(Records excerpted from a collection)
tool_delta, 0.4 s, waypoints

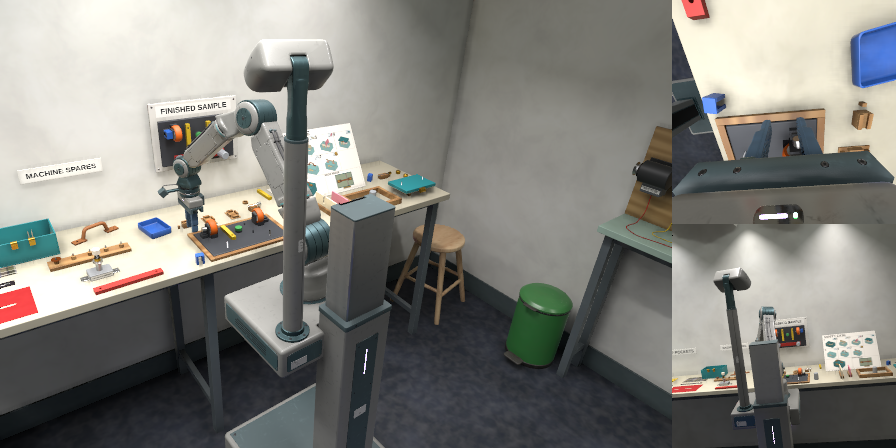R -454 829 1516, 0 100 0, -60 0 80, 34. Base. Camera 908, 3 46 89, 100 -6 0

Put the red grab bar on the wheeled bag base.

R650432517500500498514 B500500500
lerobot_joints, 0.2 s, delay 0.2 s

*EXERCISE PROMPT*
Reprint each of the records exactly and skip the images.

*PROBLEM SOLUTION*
tool_delta, 0.4 s, waypoints

R -454 829 1516, 0 100 0, -60 0 80, 34. Base. Camera 908, 3 46 89, 100 -6 0

Put the red grab bar on the wheeled bag base.

R650432517500500498514 B500500500
lerobot_joints, 0.2 s, delay 0.2 s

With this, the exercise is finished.